Sebelumnya, penghargaan yang sama juga diberikan kepada Sri Mulyani pada 2017 dan 2018. Hal ini menjadikan mantan Direktur Pelaksana Bank Dunia ini sebagai Menteri Keuangan Terbaik se- Asia Pasifik tiga kali berturut-turut atau “hattrick”.
Kini, ketika setahun kinerja Jokowi-Ma’ruf dicaci di dalam negeri dan dipuji di luar negeri, lantas bagaimana penilaian secara independen, yang salah satunya tercermin dari hasil survei lembaga yang kita asumsikan independen?
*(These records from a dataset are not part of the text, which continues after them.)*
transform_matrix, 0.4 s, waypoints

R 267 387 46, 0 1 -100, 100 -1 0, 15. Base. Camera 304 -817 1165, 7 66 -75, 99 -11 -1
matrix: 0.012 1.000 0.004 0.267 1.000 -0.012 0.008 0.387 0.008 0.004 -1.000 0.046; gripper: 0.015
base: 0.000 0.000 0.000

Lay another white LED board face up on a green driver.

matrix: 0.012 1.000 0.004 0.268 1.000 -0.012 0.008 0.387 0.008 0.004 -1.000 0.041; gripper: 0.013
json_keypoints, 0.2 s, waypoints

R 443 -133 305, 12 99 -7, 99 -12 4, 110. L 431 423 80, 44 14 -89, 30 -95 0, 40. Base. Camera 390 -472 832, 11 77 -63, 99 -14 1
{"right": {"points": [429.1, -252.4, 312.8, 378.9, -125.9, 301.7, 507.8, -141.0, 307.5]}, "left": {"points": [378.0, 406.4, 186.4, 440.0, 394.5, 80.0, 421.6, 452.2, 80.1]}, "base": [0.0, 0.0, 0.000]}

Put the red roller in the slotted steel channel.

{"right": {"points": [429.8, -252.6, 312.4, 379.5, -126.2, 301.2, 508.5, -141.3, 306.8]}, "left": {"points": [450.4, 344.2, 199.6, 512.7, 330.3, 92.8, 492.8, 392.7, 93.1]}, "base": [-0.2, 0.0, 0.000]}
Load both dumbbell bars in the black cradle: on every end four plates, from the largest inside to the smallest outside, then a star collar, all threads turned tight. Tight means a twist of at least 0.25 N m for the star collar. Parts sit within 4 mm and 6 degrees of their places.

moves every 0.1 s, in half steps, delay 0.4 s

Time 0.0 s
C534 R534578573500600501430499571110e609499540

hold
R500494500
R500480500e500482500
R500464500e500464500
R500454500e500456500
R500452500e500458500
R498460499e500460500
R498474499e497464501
Dilansir Kompas, Selasa (20/10/2020), lebih dari setengah responden atau sebesar 54,4% mengaku tidak puas dengan kinerja pemerintahan Jokowi-Ma’ruf di bidang penegakan hukum selama setahun terakhir.
Hal itu merupakan hasil survei Litbang Kompas yang dilakukan terhadap 529 responden selama 14-16 Oktober 2020.
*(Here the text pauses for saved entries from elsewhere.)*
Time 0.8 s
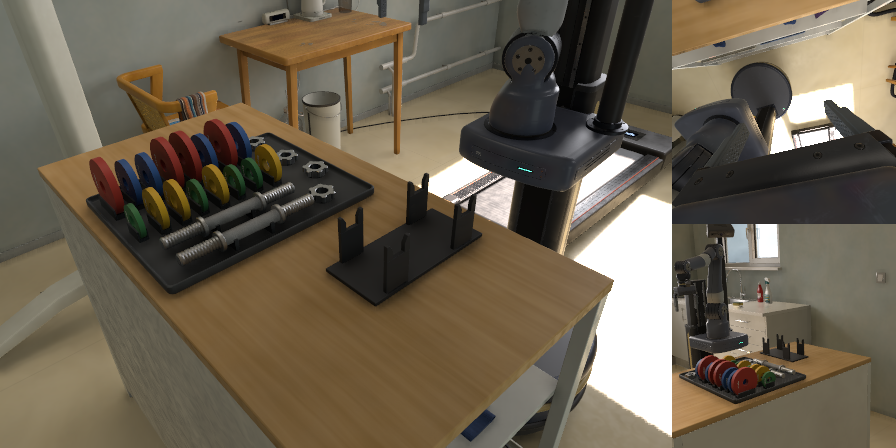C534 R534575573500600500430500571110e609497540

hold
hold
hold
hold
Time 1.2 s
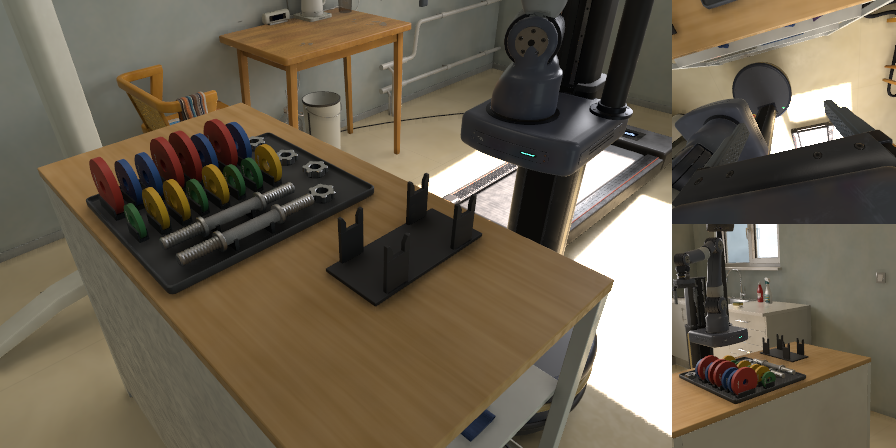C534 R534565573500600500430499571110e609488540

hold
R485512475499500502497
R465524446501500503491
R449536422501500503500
Masih di bidang yang sama, sebanyak 10,2% responden mengaku sangat tidak puas. Selanjutnya, 30,2% responden mengaku puas, 2,1% merasa sangat puas, dan sisanya 3,1% mengaku tidak tahu.
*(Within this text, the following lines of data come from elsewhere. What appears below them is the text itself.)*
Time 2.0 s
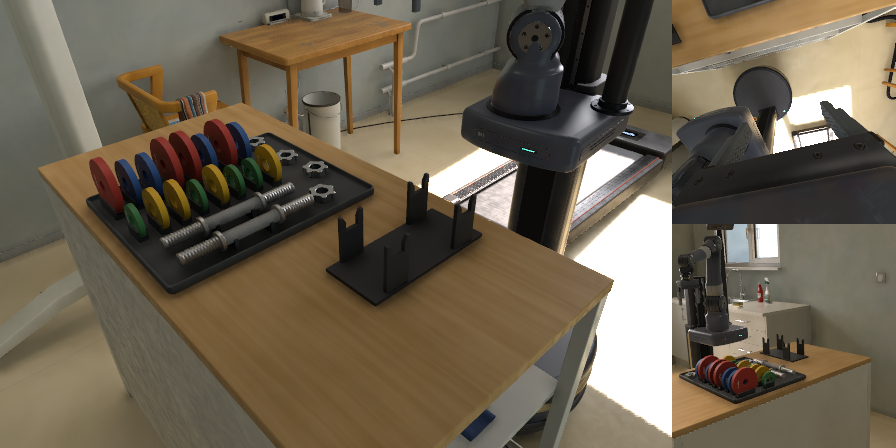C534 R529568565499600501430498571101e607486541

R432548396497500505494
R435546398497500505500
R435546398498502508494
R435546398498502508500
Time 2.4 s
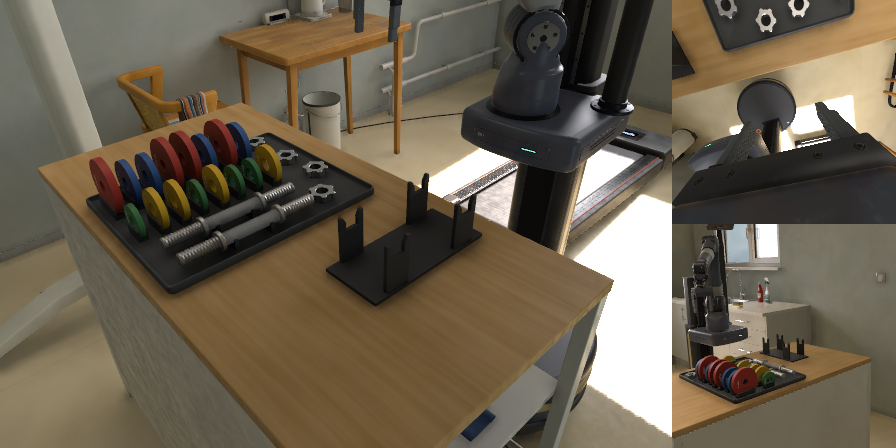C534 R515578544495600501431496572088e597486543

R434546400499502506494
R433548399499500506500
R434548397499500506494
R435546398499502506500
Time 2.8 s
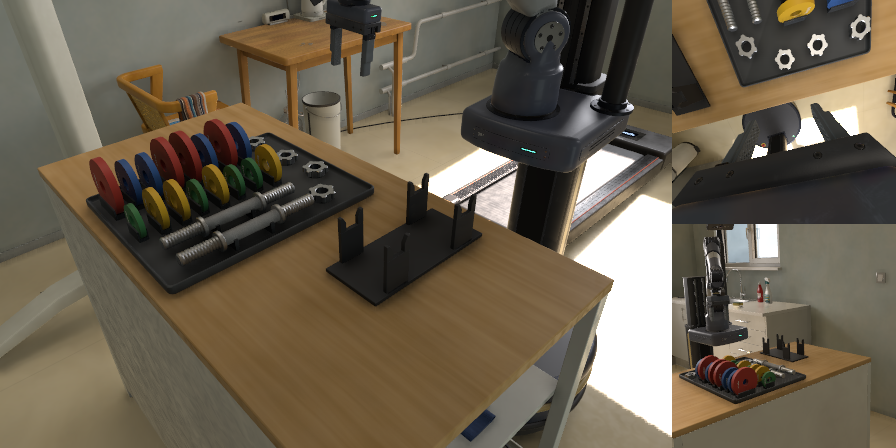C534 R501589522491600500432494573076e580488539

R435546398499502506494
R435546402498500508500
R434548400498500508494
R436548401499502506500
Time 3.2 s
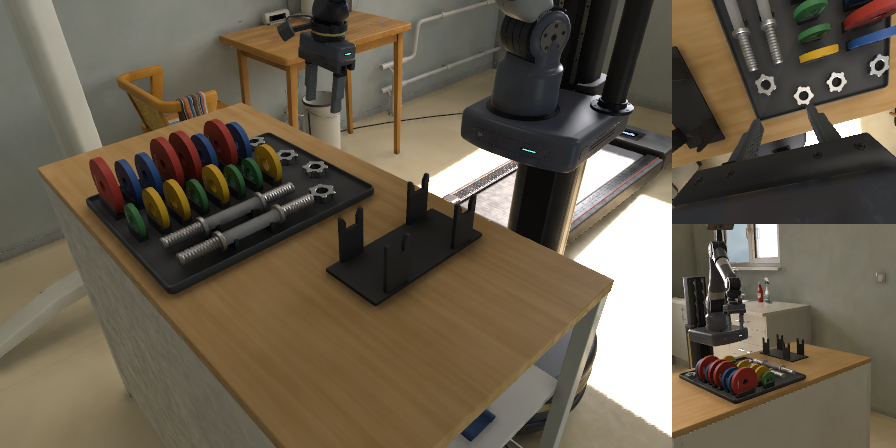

Sementara, tingkat kepuasan tertinggi berada pada kinerja Jokowi-Ma’ruf di bidang kesejahteraan sosial. Di bidang ini, sebanyak 48,8% responden merasa puas dan 3,4% bahkan mengaku sangat puas.
Akan tetapi, masih ada 41% responden yang merasa tidak puas dan 5,5% yang merasa sangat tidak puas dengan kinerja di bidang kesejahteraan sosial.Sebanyak 1,3% responden lainnya mengaku tidak tahu.
Kemudian, di bidang politik dan keamanan, 2,1% responden merasa sangat puas, 42% merasa puas, 46,7% merasa tidak puas, 6% merasa sangat tidak puas, dan sisanya mengaku tidak tahu.
Terakhir, di bidang perekonomian, responden yang puas sebanyak 40,3% dan 2,3% responden merasa sangat puas.
Responden yang merasa tidak puas di bidang perekonomian 49,7%. Sebanyak 6,2% responden mengaku sangat tidak puas dan sisanya menjawab tidak tahu.
Pemerintah dan koalisi partai pendukungnya beralibi, wajar setahun kinerja Jokowi-Maruf tidak memuaskan, karena baru lima bulan bekerja langsung dihantam pandemi Covid-19 hingga kini.
Pendek kata, ibarat anak sekolah, rapor Jokowi-Ma’ruf merah. Ini adalah tantangan untuk tahun-tahun berikutnya. Tidak semua orang bisa menerima alibi pemerintah. Apalagi perjalanan masih sangat panjang hingga 2024.
Dr H Sumaryoto Padmodiningrat MM: Mantan Anggota DPR RI.